St Marys church (Hailsham East Sussex)
The Domesday book records that William holds 2 hides from the Count of Mortain, that the land supports 6 ploughs, and 5 villeins. There were also 17 salt workings nearby. This area was badly affected by the Norman invasion, and was valued at 125 shillings before 1066 and 50 after.

In 1252, Henry III granted the right to hold a market. Some of the tolls taken during the Hundred Years War with France were used to pay for the garrison at Pevensey. This market continued until 1639, when it was discontinued, but re-started in the late 1700's. The market changed its focus to livestock and it is known that welsh farmers brought their cattle for selling at Hailsham.

The numbers of livestock in Hailsham together with the number of local oak trees(tannin from the bark is used in the process) provided tanners and leather workers with a great deal of wealth The population increased to the 300 mark by the mid 1600's but increased significantly from about 1000 in the early 1800's to 3500 by the 1890's. This was mostly due to the manufacture of rope which was started in 1780 by Thomas Burfield . The term rope walk comes from the spinning process used in rope manufacture, where by Spinners would walk down a straight path letting out hemp, which was spun by wheelboys turning a wheel.

In 1803 Hailsham Barracks were built to quarter troops intended to man the Martello towers which defend the Pevensey area from Napoleon. The Barracks were closed after the defeat of Napoleon at Waterloo in 1815.

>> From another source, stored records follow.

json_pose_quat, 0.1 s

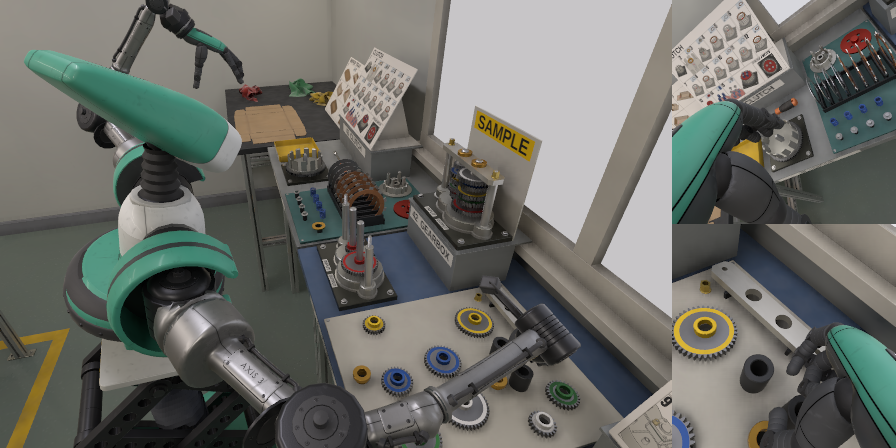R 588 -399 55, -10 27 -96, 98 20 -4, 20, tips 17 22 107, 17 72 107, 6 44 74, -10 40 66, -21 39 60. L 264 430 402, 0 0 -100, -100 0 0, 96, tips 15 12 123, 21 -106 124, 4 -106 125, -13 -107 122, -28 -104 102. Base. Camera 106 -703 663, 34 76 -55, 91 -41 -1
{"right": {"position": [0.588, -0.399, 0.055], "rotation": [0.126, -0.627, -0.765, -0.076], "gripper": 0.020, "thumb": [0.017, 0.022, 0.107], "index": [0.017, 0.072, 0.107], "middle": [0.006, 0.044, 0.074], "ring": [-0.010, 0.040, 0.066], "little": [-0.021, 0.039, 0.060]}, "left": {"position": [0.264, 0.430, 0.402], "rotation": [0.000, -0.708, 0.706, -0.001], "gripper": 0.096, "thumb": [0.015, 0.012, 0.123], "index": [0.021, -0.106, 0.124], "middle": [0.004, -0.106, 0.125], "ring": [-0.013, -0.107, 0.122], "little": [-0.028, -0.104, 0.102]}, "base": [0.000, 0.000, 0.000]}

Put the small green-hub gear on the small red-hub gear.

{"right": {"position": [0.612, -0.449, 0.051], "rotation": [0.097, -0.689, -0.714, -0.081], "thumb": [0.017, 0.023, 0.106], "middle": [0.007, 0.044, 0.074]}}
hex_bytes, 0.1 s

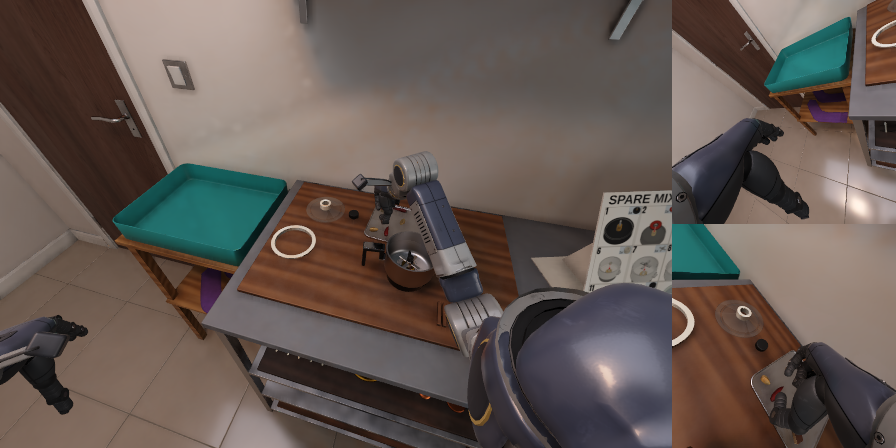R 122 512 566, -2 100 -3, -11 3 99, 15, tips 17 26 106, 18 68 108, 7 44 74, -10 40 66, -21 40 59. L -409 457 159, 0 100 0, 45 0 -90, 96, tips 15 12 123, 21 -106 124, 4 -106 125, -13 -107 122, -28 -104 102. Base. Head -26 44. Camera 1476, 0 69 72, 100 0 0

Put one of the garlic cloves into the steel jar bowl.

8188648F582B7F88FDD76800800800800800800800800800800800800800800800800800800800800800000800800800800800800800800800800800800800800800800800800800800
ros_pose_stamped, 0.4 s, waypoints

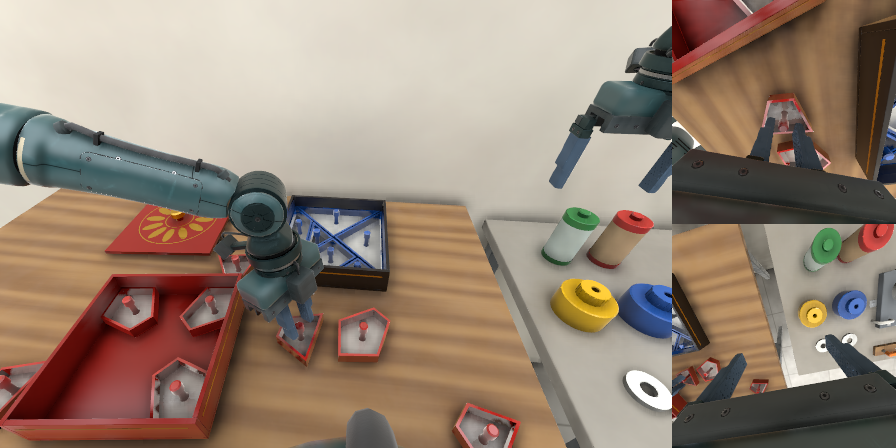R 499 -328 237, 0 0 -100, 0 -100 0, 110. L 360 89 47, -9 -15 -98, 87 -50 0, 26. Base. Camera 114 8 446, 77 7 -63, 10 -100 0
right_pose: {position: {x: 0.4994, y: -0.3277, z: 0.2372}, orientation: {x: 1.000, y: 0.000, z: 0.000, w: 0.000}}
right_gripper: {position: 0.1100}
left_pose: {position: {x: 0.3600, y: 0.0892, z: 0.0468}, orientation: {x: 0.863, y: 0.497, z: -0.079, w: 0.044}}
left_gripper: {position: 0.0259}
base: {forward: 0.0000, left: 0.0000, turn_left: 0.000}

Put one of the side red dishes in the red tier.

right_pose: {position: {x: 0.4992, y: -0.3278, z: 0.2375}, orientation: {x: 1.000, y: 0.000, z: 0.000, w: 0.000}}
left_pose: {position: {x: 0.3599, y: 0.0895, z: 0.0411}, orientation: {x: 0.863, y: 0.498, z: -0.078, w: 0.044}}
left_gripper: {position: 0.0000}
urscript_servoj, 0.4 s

During the 1800's a wide range of rope related goods were manufactured in the vicinity, including Hop Pockets for the brewing industry, cloths, twine, mill sails and whip cord, and ropes for the navy.

One example of the work of Jonathan Harmer of Heathfield can be found in the churchyard, a large stone chest type grave with a terracotta plaque attached. This example of his craft comes from the early 1800's.

In 1849 a branch train line was built from Polegate to Hailsham, then extended on to Eridge via Heathfield in the 1880's, and was known as the Cuckoo Line from the legend . The line was closed in 1965, and is now the Cuckoo Trail , a footpath and bridleway running from Polegate to Heathfield .

Hailsham also used to produce Sussex Trugs, now only manufactured at nearby Herstmonceux .


Hailsham is one of those small towns with a wide range of shops, and is the centre for many villages surrounding.

The High Street is the main shopping area, with the precincts of Vicarage Field, and Quintins providing additional shops attached to the High Street.

Hailsham has its own Leisure Centre, the Lagoon with a swimming pool, and other facilities.

Major supermarkets are to be found in Eastbourne about 5 miles south. The nearest trains run from Westham to Hastings and Brighton .


The High Street has a natural charm, and if you walk down from the northern part of the town, the church, especially on a bright sunny day stands out in front of you.

If you carry on into the churchyard, carry on through, and turn left, then walk down Marshfoot Lane, you can see many views across the Pevensey Levels.